Vehicle controls validity:
valid
Untreated negative controls validity:
not applicable
Positive controls validity:
valid
Species / strain:
E. coli WP2 uvr A
Metabolic activation:
with and without
Genotoxicity:
negative
Cytotoxicity / choice of top concentrations:
no cytotoxicity, but tested up to precipitating concentrations
Remarks:
The test material caused no visible reduction in the growth of the bacterial background lawn at any dose level.
Vehicle controls validity:
valid
Untreated negative controls validity:
not applicable
Positive controls validity:
valid
Additional information on results:
TEST-SPECIFIC CONFOUNDING FACTORS
- Precipitation: A light, oily precipitate was observed at 5000 µg/plate, this did not prevent the scoring of revertant colonies.

PRELIMINARY TOXICITY TEST:
- The test material was non-toxic to the strains of bacteria used (TA100 and WP2uvrA-).

COMPARISON WITH HISTORICAL CONTROL DATA:
- Results were compared with historical data (2005-2006)
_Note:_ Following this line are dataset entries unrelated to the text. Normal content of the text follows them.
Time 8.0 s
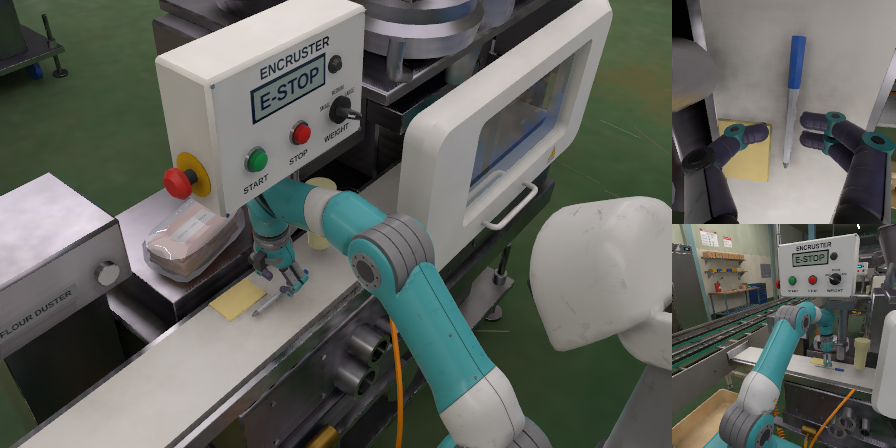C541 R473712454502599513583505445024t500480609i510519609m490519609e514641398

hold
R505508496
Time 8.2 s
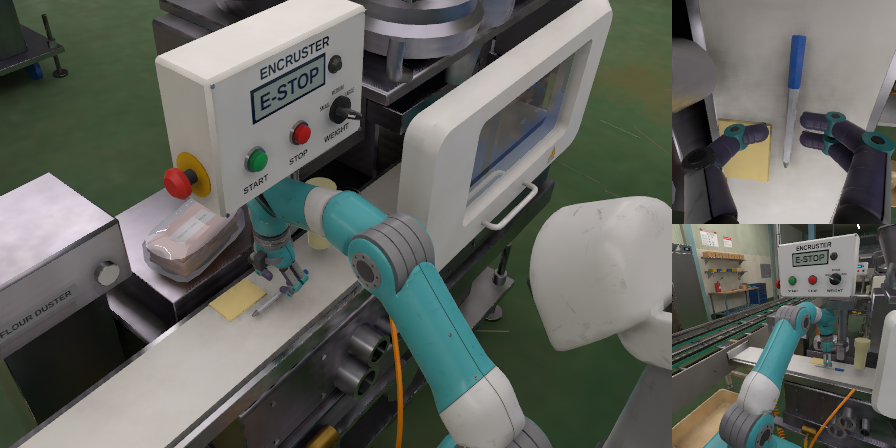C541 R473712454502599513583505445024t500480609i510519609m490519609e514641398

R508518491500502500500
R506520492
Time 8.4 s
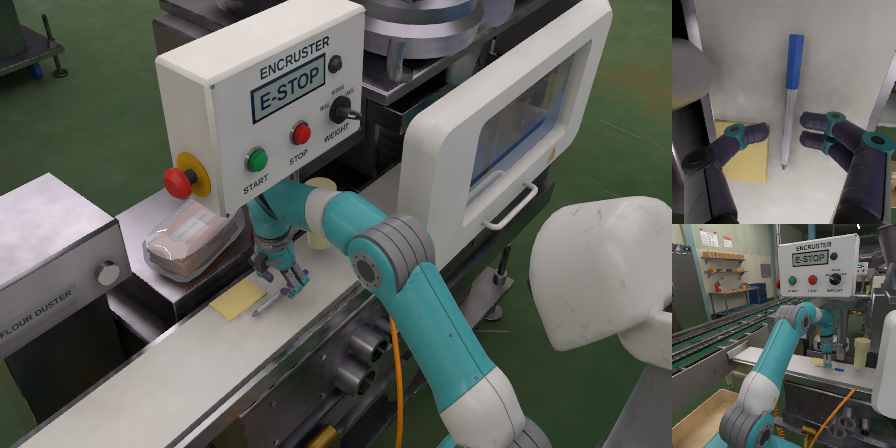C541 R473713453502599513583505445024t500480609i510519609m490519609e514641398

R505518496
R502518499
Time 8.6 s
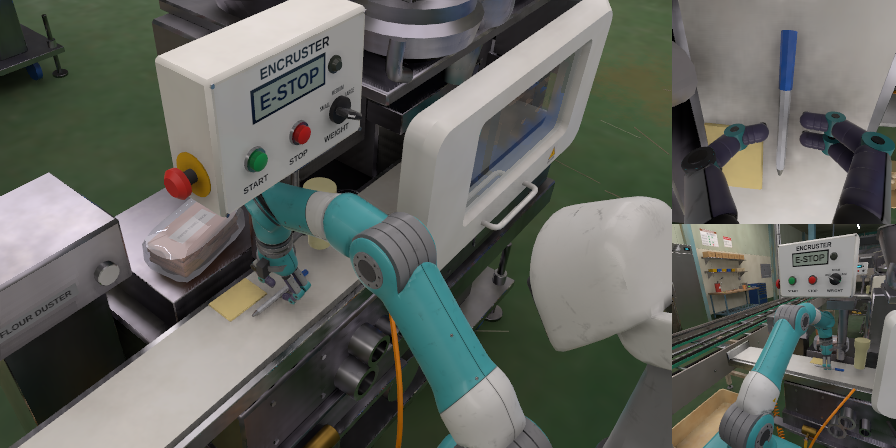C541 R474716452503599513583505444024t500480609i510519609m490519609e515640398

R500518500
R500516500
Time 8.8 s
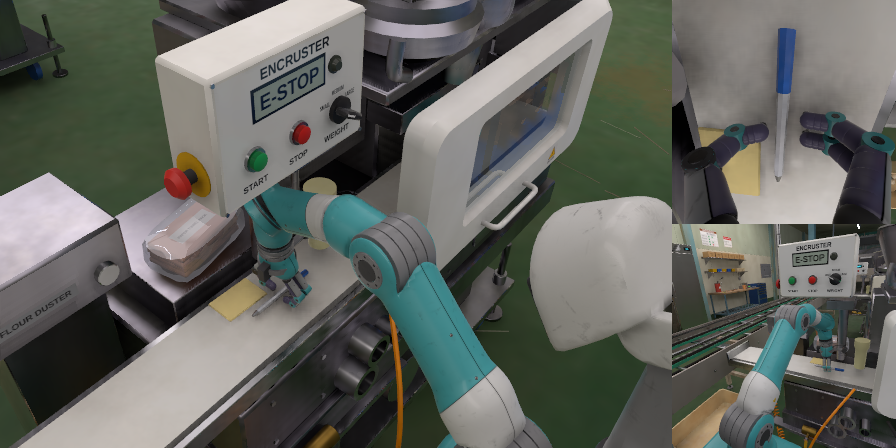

Applicant's summary and conclusion

Conclusions:
Under the test conditions, Pivacyclene is not considered as mutagenic in S. typhimurium TA 1535, TA 1537, TA 98 and TA 100 & E. coli WP2 uvr A strains.
Executive summary:

In a reverse gene mutation assay in bacteria, performed according to the OECD Guideline 471 and in compliance with GLP, strains ofSalmonella typhimurium(TA 1535, TA 1537, TA 98 and TA 100) and Escherichia coliWP2 uvr A were exposed to Pivacyclene at the following concentrations:

Preliminary Toxicity Test:

- 0.15, 0.5, 1.5, 5, 15, 50, 150, 500, 1500 and 5000 µg/plate in TA100 and WP2uvrA- strains, with and without S9 mix using the direct plate incorporation method 

Mutation Test- Experiment 1 (Range-finding Test):

- 50, 150, 500, 1500 and 5000 µg/plate in all tester strains, with and without S9 mix using the direct plate incorporation method 

Mutation Test- Experiment 2 (Main Test):

- 50, 150, 500, 1500 and 5000 µg/plate in all tester strains, with and without S9 mix using the direct plate incorporation method

 

Metabolic activation system used in this test 10 % (v/v) S9-fraction; S9 fraction prepared from liver homogenates of male Sprague-Dawley rats induced with three consecutive daily oral doses of phenobarbitone/β-naphthoflavone (80/100 mg/kg bw/day). Vehicle and positive control groups were also included in mutagenicity tests.

 

The test material caused no visible reduction in the growth of the bacterial background lawn at any dose level. A light, oily precipitate was observed at 5000µg/plate, this did not prevent the scoring of revertant colonies. No significant increases in the frequency of revertant colonies were recorded for any of the bacterial strains, with any dose of the test material, either with or without metabolic activation.The positive and vehicle controls induced the appropriate responses in the corresponding strains indicating the validity of the study.

Under the test conditions,Pivacycleneis not considered as mutagenic in these bacterial systems.